Во всяком случае Банзен искал достойной формы и иногда находил ее. В его тяжелых книгах вдруг „прорываются“ страницы такой глубины и силы, что и Ницше не было бы стыдно их признать своими, а приведенные выше стихотворения простотой и краткостью напоминают Гейне. Я не знаю высшей похвалы для немецкого писателя, как сравнение с этими двумя мастерами стиля.

IV.

Первой яркой чертой философии Банзена является призыв к интуиции, к непосредственному познаванию реального мира. Данное в воззрении не укладывается в рамки логических понятий: живая жизнь не исчерпаема формулами. „Логика“ сушит, убивает; надо обращаться к данным восприятия, оставив в стороне априорные схемы. Следует отказаться от охватывания действительности понятиями (begreifen), стремясь лишь постичь (verstehen) ее и уяснить ее смысл, формализм — смерть философии. Восприятие выше отвлеченного мышления. Математика и логика просто условные языки, выработавшиеся в процессе естественного подбора: „гении не любят математику“ и „логику не нужен талант“. Это лишь средства ориентировки, их схемы всегда чужды живой действительности. Тот, кто хочет познать истину, должен отказаться от „суррогатов“ упрощенного мира и признать права конкретной действительности, во всей ее полноте и многообразии. Философия слишком много старалась о „равновесии“, пора взглянуть в глаза опыту без предпосылок, лишенному этого равновесия.

К этому опыту мы не можем относиться с „объективным“ спокойствием; он нас все время „раздражает“, и мы не можем „упускать из виду свою личность“. „Метод Бекона Веруламскаго по существу бездушен, уважение к материи факта затрудняется малейшим душевным возбуждением...; сердце создает философия, рефлексия его пожирает, но совершенно пожрать не может, и борьба между ними бесконечна“27.

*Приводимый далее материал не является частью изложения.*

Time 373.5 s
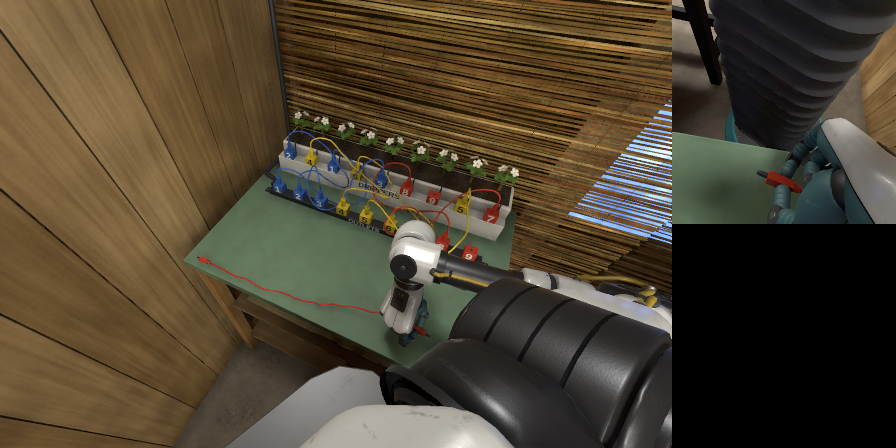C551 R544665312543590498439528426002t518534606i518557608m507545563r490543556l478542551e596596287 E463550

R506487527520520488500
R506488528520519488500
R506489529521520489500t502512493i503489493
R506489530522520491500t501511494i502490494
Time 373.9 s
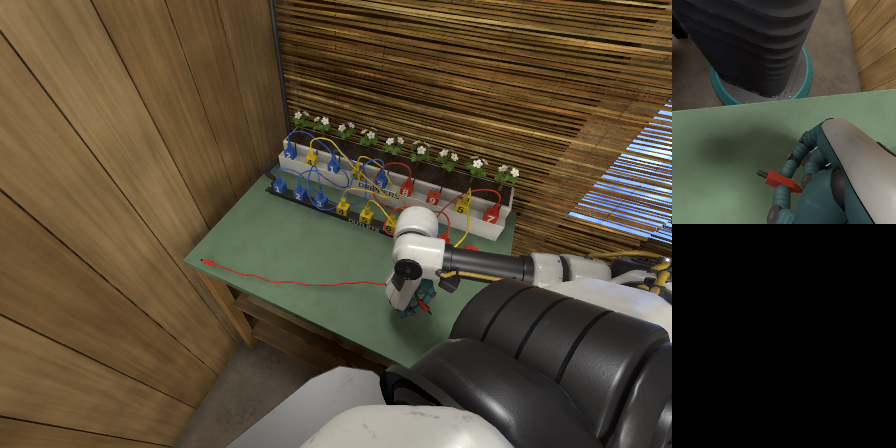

„Отрыв от интуиции“ создает узкую разумность (Klugheit), которая свысока презирает истинную мудрость (Weisheit), „основанную всегда на соединении интуитивной способности с абстрактной, гениальности с ученостью, мудрость пророчески дальнозоркую“. Далеко простирающийся взгляд этой мудрости заставляет ее часто прибегать к средствам, которые кажутся простой разумности глупыми и повседневному знанию неправильными. Но. именно там, где величайшая разумность „бессильна со всей своей мудростью“, выступает на помощь истинная мудрость. „Там, где осрамились расчеты, рефлексия и размышление, мудрость смотрит провидящим взором в ту глубину, где текут скрытые источники спасения“ 28. Философия дело жизни, дело личности в целом; существует „радость мудрости“ и „удовольствие познания“.

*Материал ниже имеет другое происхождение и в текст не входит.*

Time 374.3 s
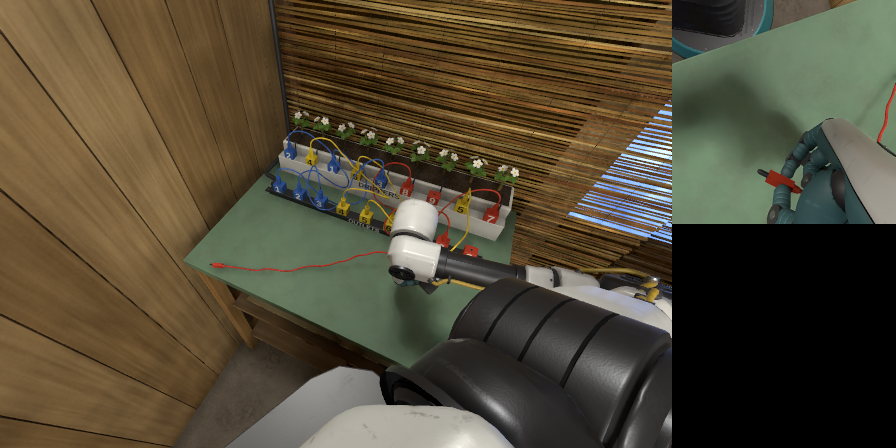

Но Банзен не удовлетворяется провозглашением многообразия действительности; он объявляет ее резко противоречащей схемам логики и полной противоречий. „Интуиции не нужно смущаться неспособностью абстрактной логики принудительно подвести некоторые факты нашего познания под постулат отсутствия противоречий; существует коренное раздвоение между реальным материалом нашего познания и идеальными категориями логических абстракций“29. Между тем вся господствующая наука, со включением основ этики, педагогики и политики, убеждена в простоте мира. Постоянно „самое неоднородное подводится под один масштаб“; „всегда и повсюду орудуют основоположениями и теоремами, пренебрегая живой индивидуальностью“; не признается никакой самостоятельности за индивидуальным характером30.

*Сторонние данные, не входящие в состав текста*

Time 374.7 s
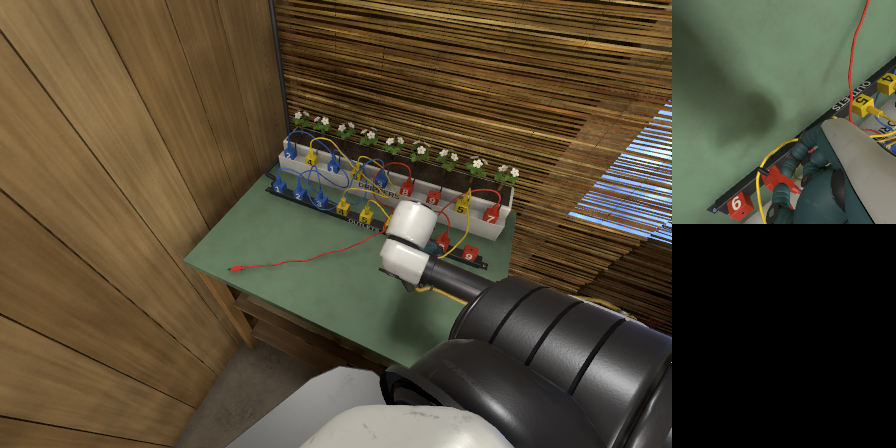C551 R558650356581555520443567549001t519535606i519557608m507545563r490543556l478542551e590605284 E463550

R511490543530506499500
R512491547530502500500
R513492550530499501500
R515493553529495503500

Банзен называет свою систему реальной диалектикой, противопоставляя ей гегелевскую словесную (Verbaldialektik, правильнее было бы, конечно, сказать Verstanddialektik). Именно реальный процесс насквозь полон противоречий; логическое мышление развивается (в противность мнению Гегеля), вполне подчиняясь закону отсутствия противоречий. Промежуточное положение занимает мышление обыденное (психологическое), в котором, например, возможны ассоциации и по сходству, и по контрасту. Нельзя не припомнить, что идея реальной диалектики обща всем левым гегельянцам и стала наиболее популярна в приложении ее к общественному развитию в экономическом материализме Маркса-Энгельса. Но мы увидим, что Банзен из этого стремления „поставить Гегеля на ноги“ сделал выводы диаметрально противоположные (и надо добавить более последовательные).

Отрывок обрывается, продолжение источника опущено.